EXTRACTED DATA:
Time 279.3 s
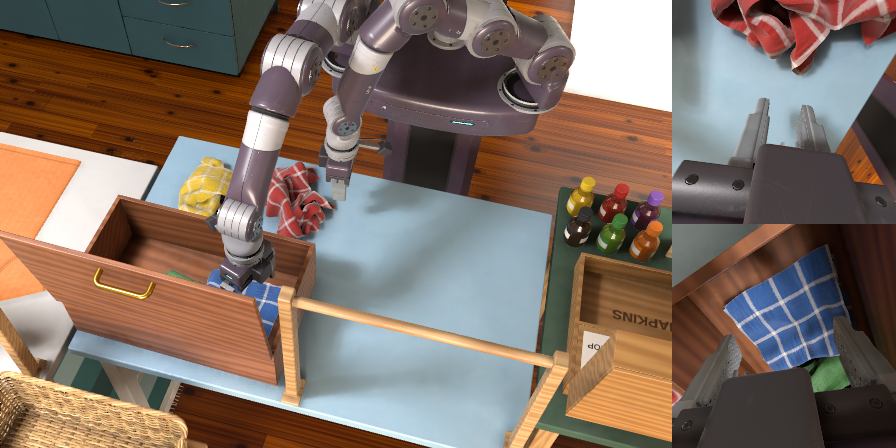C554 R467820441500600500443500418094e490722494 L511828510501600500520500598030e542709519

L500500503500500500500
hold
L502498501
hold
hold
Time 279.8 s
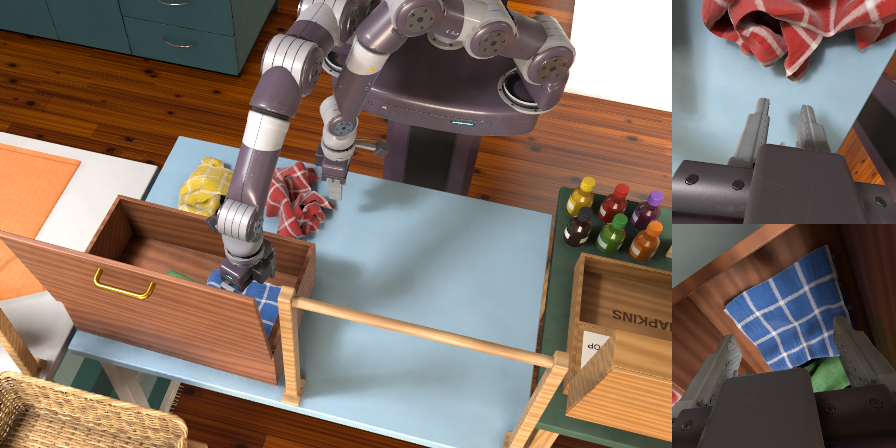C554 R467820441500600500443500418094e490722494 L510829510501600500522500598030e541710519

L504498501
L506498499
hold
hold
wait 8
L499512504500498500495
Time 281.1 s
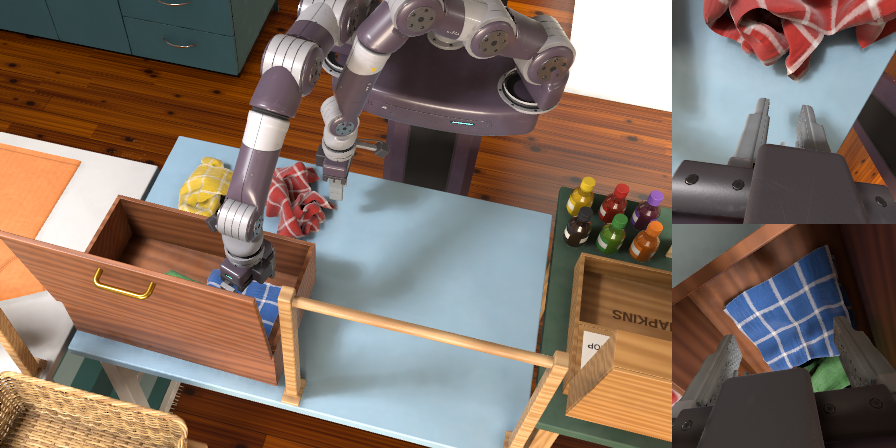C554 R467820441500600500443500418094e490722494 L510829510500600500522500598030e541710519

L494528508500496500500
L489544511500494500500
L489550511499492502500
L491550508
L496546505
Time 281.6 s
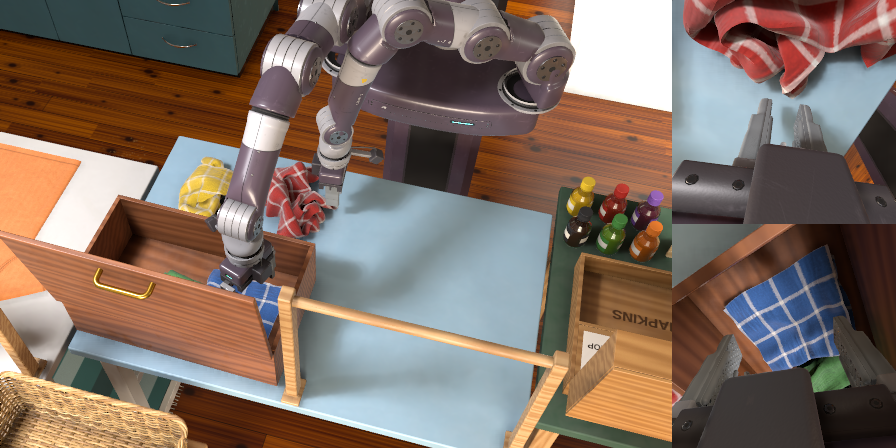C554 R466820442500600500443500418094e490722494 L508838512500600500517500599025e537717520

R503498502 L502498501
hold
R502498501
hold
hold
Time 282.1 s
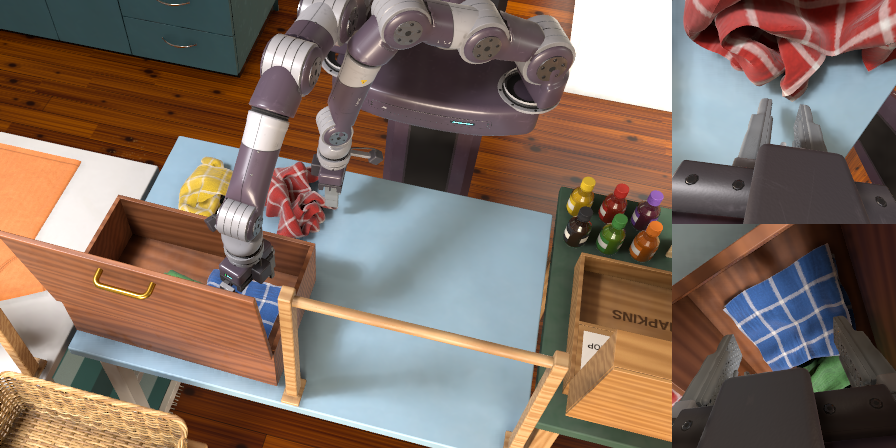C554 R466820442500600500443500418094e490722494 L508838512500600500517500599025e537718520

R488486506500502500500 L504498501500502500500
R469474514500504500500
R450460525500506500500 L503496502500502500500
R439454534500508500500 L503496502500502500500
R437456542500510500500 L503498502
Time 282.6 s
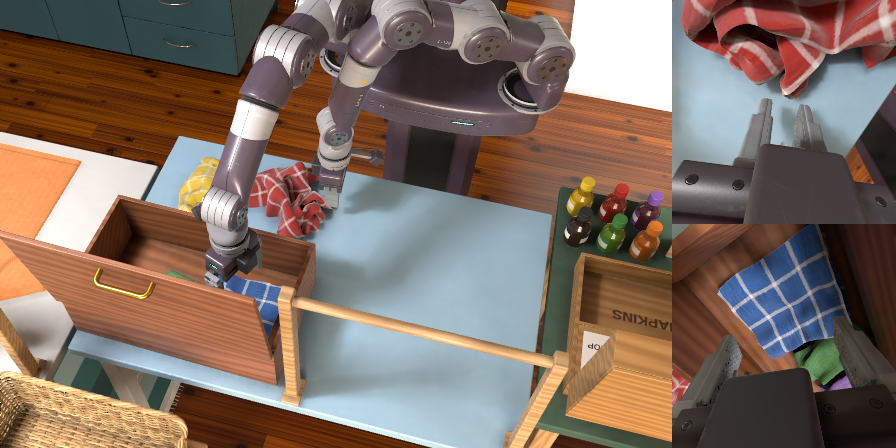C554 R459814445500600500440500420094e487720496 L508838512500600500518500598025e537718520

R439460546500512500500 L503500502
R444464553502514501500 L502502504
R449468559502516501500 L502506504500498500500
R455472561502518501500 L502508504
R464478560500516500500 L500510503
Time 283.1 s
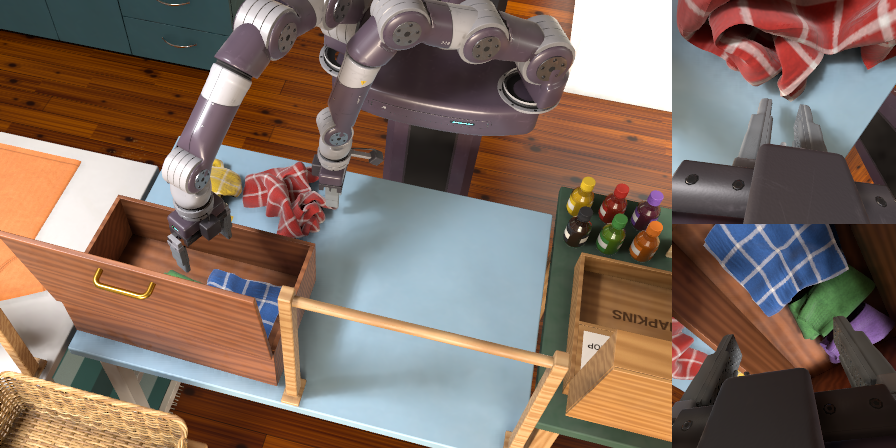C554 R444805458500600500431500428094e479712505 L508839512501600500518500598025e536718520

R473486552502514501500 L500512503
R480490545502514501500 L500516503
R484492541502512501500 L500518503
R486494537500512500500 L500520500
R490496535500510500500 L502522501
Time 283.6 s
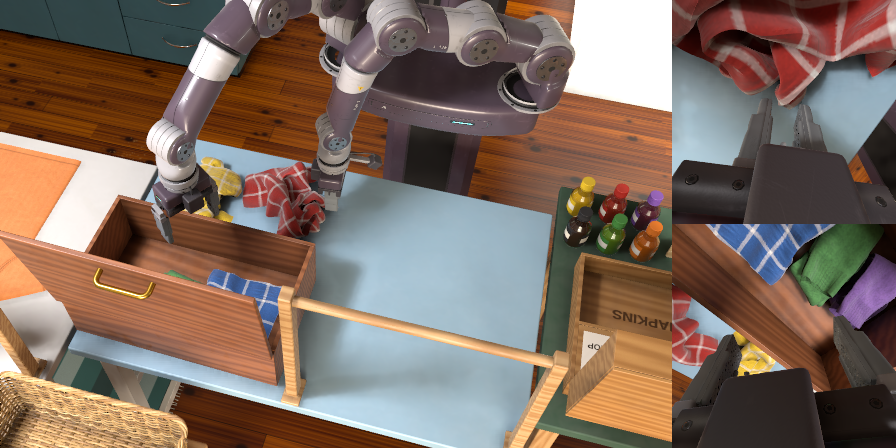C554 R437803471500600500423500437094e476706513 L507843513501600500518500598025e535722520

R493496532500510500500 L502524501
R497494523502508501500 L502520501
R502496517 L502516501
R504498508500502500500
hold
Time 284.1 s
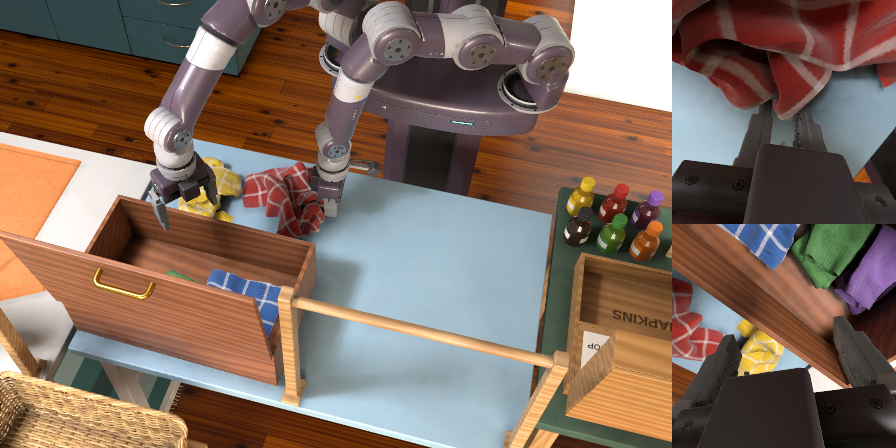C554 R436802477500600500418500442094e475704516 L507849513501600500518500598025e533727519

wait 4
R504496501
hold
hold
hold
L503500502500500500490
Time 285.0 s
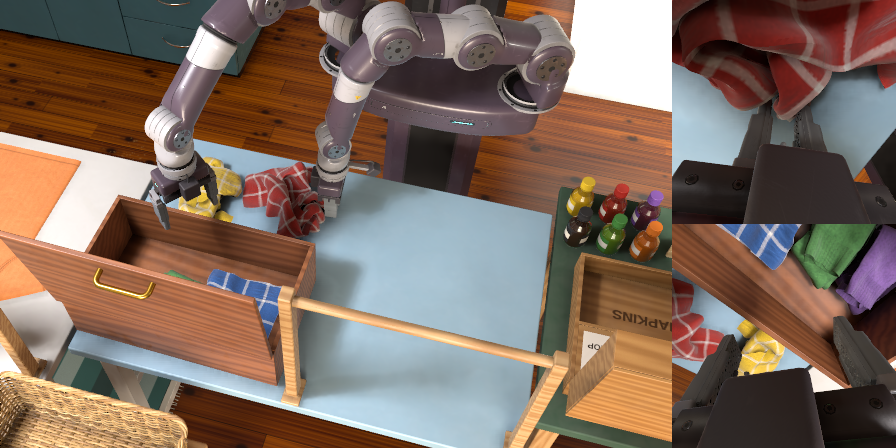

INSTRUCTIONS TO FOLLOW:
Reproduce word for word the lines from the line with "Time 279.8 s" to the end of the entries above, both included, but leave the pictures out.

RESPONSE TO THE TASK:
Time 279.8 s
C554 R467820441500600500443500418094e490722494 L510829510501600500522500598030e541710519

L504498501
L506498499
hold
hold
wait 8
L499512504500498500495
Time 281.1 s
C554 R467820441500600500443500418094e490722494 L510829510500600500522500598030e541710519

L494528508500496500500
L489544511500494500500
L489550511499492502500
L491550508
L496546505
Time 281.6 s
C554 R466820442500600500443500418094e490722494 L508838512500600500517500599025e537717520

R503498502 L502498501
hold
R502498501
hold
hold
Time 282.1 s
C554 R466820442500600500443500418094e490722494 L508838512500600500517500599025e537718520

R488486506500502500500 L504498501500502500500
R469474514500504500500
R450460525500506500500 L503496502500502500500
R439454534500508500500 L503496502500502500500
R437456542500510500500 L503498502
Time 282.6 s
C554 R459814445500600500440500420094e487720496 L508838512500600500518500598025e537718520

R439460546500512500500 L503500502
R444464553502514501500 L502502504
R449468559502516501500 L502506504500498500500
R455472561502518501500 L502508504
R464478560500516500500 L500510503
Time 283.1 s
C554 R444805458500600500431500428094e479712505 L508839512501600500518500598025e536718520

R473486552502514501500 L500512503
R480490545502514501500 L500516503
R484492541502512501500 L500518503
R486494537500512500500 L500520500
R490496535500510500500 L502522501
Time 283.6 s
C554 R437803471500600500423500437094e476706513 L507843513501600500518500598025e535722520

R493496532500510500500 L502524501
R497494523502508501500 L502520501
R502496517 L502516501
R504498508500502500500
hold
Time 284.1 s
C554 R436802477500600500418500442094e475704516 L507849513501600500518500598025e533727519

wait 4
R504496501
hold
hold
hold
L503500502500500500490
Time 285.0 s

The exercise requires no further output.